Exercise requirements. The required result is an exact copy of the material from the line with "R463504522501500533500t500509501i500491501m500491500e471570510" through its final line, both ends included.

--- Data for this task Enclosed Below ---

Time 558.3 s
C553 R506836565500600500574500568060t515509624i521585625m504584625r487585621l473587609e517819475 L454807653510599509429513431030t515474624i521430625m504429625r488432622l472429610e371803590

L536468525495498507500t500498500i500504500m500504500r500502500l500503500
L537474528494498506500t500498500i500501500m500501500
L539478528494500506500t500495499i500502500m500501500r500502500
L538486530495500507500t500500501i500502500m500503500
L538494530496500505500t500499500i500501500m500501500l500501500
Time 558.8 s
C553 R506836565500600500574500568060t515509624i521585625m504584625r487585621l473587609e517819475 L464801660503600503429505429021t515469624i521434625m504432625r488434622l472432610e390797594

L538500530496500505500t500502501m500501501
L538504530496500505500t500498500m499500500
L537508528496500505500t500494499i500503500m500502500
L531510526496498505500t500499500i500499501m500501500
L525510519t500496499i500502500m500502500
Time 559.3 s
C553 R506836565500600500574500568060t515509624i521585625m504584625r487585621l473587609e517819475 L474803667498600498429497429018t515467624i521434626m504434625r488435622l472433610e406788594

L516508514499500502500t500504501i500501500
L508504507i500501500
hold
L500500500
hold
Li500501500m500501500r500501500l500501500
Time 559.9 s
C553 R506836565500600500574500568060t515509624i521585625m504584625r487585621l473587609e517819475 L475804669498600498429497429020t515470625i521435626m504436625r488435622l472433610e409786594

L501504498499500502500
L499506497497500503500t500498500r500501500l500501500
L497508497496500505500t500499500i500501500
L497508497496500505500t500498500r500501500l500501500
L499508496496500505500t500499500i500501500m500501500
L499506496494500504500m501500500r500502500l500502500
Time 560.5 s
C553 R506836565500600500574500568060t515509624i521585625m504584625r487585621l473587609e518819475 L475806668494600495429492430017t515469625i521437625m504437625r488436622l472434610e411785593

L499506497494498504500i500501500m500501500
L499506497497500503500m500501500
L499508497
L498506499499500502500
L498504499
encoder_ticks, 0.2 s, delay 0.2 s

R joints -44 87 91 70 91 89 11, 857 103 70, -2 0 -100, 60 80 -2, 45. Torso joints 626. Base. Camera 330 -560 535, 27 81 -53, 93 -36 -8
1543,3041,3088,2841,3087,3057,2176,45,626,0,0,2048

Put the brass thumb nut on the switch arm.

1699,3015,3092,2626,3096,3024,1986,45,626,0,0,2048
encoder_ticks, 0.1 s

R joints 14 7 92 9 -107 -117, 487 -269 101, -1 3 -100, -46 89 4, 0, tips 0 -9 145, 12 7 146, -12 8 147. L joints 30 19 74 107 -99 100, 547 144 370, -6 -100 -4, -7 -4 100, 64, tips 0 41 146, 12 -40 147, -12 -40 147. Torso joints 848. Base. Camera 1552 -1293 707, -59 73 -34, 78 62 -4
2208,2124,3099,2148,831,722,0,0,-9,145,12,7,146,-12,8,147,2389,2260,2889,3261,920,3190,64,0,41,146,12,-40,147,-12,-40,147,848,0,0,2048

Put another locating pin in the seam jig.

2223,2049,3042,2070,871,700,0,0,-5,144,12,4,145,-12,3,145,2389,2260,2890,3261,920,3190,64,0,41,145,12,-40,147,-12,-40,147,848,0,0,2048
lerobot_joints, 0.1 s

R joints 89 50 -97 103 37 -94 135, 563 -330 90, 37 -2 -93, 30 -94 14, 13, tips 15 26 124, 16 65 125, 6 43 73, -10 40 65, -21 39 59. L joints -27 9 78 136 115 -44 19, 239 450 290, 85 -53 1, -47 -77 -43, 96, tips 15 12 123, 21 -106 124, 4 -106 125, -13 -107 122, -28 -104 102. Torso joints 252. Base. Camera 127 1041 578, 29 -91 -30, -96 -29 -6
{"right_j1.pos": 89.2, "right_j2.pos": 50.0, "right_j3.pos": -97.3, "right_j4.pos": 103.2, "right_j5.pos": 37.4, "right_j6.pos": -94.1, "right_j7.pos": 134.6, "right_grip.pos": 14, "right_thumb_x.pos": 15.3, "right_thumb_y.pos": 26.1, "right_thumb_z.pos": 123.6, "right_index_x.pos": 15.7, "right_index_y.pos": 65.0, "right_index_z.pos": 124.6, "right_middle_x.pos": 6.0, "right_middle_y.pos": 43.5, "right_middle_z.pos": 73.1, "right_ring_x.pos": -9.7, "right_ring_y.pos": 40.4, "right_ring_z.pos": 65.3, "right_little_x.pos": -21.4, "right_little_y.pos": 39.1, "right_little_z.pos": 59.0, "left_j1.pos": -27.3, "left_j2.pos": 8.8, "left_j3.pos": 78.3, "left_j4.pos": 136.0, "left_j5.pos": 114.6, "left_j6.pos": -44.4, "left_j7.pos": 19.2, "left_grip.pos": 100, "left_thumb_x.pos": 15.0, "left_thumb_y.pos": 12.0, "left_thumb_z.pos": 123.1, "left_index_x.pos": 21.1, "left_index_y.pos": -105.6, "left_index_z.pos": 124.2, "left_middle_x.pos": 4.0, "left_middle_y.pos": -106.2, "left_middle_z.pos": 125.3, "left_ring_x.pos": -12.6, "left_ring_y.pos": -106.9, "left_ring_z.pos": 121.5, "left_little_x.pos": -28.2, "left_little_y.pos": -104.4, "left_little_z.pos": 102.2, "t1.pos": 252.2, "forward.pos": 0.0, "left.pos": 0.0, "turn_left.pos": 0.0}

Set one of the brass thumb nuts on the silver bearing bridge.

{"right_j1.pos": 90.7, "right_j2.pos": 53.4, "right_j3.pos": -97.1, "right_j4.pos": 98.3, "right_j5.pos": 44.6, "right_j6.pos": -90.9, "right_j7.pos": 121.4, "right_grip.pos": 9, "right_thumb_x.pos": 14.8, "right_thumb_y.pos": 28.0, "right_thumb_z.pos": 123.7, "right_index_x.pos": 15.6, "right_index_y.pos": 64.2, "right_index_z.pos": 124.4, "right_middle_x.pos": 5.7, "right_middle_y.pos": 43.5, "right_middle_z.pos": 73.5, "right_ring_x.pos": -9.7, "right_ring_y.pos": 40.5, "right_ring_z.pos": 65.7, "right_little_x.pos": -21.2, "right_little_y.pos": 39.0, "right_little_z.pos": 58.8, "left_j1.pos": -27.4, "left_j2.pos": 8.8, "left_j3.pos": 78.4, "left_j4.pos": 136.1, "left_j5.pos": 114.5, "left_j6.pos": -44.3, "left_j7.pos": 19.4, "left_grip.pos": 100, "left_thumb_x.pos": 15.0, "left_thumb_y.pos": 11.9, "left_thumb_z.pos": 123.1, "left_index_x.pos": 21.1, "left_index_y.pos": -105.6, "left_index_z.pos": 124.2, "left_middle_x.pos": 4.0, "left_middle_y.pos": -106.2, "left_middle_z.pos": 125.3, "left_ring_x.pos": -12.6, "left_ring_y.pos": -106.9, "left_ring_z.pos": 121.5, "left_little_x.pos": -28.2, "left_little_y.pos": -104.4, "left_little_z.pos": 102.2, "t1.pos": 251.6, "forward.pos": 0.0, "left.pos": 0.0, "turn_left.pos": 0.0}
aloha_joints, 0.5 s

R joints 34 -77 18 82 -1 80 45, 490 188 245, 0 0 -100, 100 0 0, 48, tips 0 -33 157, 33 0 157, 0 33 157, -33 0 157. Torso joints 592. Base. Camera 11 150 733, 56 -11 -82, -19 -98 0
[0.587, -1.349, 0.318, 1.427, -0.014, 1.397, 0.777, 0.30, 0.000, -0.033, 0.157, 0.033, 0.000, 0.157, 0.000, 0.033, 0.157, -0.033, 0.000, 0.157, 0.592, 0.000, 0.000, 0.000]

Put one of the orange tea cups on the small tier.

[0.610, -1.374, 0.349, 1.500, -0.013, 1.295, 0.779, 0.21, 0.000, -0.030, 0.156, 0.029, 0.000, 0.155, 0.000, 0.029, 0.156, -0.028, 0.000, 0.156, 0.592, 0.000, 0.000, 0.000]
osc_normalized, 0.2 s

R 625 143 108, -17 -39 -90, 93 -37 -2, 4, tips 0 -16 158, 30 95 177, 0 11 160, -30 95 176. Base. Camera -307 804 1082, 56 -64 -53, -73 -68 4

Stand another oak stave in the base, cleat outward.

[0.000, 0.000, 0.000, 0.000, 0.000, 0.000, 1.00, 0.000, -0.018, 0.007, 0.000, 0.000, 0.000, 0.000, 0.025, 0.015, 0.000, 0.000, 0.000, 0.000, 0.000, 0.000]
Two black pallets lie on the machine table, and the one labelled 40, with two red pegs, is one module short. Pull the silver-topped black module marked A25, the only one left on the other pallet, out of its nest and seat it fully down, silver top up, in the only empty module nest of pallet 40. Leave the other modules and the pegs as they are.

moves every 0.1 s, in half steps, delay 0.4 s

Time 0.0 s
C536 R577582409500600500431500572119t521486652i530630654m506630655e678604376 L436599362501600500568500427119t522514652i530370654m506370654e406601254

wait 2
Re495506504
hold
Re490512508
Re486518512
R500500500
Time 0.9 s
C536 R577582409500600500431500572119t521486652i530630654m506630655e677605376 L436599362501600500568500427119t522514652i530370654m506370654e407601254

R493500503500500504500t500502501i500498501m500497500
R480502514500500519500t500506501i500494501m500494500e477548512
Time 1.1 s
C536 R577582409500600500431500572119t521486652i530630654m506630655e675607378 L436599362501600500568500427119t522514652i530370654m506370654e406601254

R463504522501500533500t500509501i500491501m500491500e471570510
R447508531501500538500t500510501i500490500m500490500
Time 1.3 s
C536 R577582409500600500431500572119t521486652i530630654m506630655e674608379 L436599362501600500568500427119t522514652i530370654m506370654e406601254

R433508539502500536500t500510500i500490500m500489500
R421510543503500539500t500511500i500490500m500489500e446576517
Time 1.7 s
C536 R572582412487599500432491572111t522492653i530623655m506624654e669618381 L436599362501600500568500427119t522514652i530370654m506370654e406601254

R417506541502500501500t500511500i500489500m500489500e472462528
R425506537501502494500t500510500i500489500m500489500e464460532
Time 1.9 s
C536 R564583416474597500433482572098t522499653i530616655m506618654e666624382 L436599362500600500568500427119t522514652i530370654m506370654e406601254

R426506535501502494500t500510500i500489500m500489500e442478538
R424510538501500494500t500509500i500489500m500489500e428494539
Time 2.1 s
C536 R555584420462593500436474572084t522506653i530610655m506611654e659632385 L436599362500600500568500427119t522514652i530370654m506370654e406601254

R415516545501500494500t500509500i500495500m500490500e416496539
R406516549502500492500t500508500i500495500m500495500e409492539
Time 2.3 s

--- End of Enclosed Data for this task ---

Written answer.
R463504522501500533500t500509501i500491501m500491500e471570510
R447508531501500538500t500510501i500490500m500490500
Time 1.3 s
C536 R577582409500600500431500572119t521486652i530630654m506630655e674608379 L436599362501600500568500427119t522514652i530370654m506370654e406601254

R433508539502500536500t500510500i500490500m500489500
R421510543503500539500t500511500i500490500m500489500e446576517
Time 1.7 s
C536 R572582412487599500432491572111t522492653i530623655m506624654e669618381 L436599362501600500568500427119t522514652i530370654m506370654e406601254

R417506541502500501500t500511500i500489500m500489500e472462528
R425506537501502494500t500510500i500489500m500489500e464460532
Time 1.9 s
C536 R564583416474597500433482572098t522499653i530616655m506618654e666624382 L436599362500600500568500427119t522514652i530370654m506370654e406601254

R426506535501502494500t500510500i500489500m500489500e442478538
R424510538501500494500t500509500i500489500m500489500e428494539
Time 2.1 s
C536 R555584420462593500436474572084t522506653i530610655m506611654e659632385 L436599362500600500568500427119t522514652i530370654m506370654e406601254

R415516545501500494500t500509500i500495500m500490500e416496539
R406516549502500492500t500508500i500495500m500495500e409492539
Time 2.3 s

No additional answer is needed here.